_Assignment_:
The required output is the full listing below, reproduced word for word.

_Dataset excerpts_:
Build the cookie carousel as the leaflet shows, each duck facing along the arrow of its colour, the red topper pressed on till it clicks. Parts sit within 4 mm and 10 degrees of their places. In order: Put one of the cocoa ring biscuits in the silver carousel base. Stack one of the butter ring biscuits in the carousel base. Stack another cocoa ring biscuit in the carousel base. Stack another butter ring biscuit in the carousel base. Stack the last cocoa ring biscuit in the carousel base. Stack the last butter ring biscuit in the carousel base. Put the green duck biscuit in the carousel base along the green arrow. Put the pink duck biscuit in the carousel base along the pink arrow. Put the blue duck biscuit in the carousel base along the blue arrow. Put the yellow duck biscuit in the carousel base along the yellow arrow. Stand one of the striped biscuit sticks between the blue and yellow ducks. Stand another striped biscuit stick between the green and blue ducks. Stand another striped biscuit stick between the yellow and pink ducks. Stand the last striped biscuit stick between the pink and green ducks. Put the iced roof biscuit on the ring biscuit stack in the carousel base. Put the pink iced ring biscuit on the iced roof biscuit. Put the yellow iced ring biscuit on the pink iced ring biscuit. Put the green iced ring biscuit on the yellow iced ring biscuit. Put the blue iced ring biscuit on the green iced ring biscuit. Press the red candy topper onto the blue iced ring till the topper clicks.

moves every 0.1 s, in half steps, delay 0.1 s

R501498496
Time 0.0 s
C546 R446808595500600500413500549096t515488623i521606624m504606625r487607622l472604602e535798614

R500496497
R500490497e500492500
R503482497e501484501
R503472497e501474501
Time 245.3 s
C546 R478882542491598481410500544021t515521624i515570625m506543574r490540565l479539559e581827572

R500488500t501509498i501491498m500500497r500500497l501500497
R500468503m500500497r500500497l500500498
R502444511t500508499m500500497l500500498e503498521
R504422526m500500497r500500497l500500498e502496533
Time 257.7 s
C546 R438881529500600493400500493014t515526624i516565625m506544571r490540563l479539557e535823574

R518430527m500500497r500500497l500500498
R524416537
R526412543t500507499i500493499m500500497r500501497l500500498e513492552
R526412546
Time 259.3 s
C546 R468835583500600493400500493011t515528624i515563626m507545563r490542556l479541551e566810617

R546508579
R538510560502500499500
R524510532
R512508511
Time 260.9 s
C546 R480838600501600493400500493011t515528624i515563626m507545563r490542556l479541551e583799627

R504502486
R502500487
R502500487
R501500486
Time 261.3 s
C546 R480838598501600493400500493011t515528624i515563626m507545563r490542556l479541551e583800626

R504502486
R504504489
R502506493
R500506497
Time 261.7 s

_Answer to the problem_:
Build the cookie carousel as the leaflet shows, each duck facing along the arrow of its colour, the red topper pressed on till it clicks. Parts sit within 4 mm and 10 degrees of their places. In order: Put one of the cocoa ring biscuits in the silver carousel base. Stack one of the butter ring biscuits in the carousel base. Stack another cocoa ring biscuit in the carousel base. Stack another butter ring biscuit in the carousel base. Stack the last cocoa ring biscuit in the carousel base. Stack the last butter ring biscuit in the carousel base. Put the green duck biscuit in the carousel base along the green arrow. Put the pink duck biscuit in the carousel base along the pink arrow. Put the blue duck biscuit in the carousel base along the blue arrow. Put the yellow duck biscuit in the carousel base along the yellow arrow. Stand one of the striped biscuit sticks between the blue and yellow ducks. Stand another striped biscuit stick between the green and blue ducks. Stand another striped biscuit stick between the yellow and pink ducks. Stand the last striped biscuit stick between the pink and green ducks. Put the iced roof biscuit on the ring biscuit stack in the carousel base. Put the pink iced ring biscuit on the iced roof biscuit. Put the yellow iced ring biscuit on the pink iced ring biscuit. Put the green iced ring biscuit on the yellow iced ring biscuit. Put the blue iced ring biscuit on the green iced ring biscuit. Press the red candy topper onto the blue iced ring till the topper clicks.

moves every 0.1 s, in half steps, delay 0.1 s

R501498496
Time 0.0 s
C546 R446808595500600500413500549096t515488623i521606624m504606625r487607622l472604602e535798614

R500496497
R500490497e500492500
R503482497e501484501
R503472497e501474501
Time 245.3 s
C546 R478882542491598481410500544021t515521624i515570625m506543574r490540565l479539559e581827572

R500488500t501509498i501491498m500500497r500500497l501500497
R500468503m500500497r500500497l500500498
R502444511t500508499m500500497l500500498e503498521
R504422526m500500497r500500497l500500498e502496533
Time 257.7 s
C546 R438881529500600493400500493014t515526624i516565625m506544571r490540563l479539557e535823574

R518430527m500500497r500500497l500500498
R524416537
R526412543t500507499i500493499m500500497r500501497l500500498e513492552
R526412546
Time 259.3 s
C546 R468835583500600493400500493011t515528624i515563626m507545563r490542556l479541551e566810617

R546508579
R538510560502500499500
R524510532
R512508511
Time 260.9 s
C546 R480838600501600493400500493011t515528624i515563626m507545563r490542556l479541551e583799627

R504502486
R502500487
R502500487
R501500486
Time 261.3 s
C546 R480838598501600493400500493011t515528624i515563626m507545563r490542556l479541551e583800626

R504502486
R504504489
R502506493
R500506497
Time 261.7 s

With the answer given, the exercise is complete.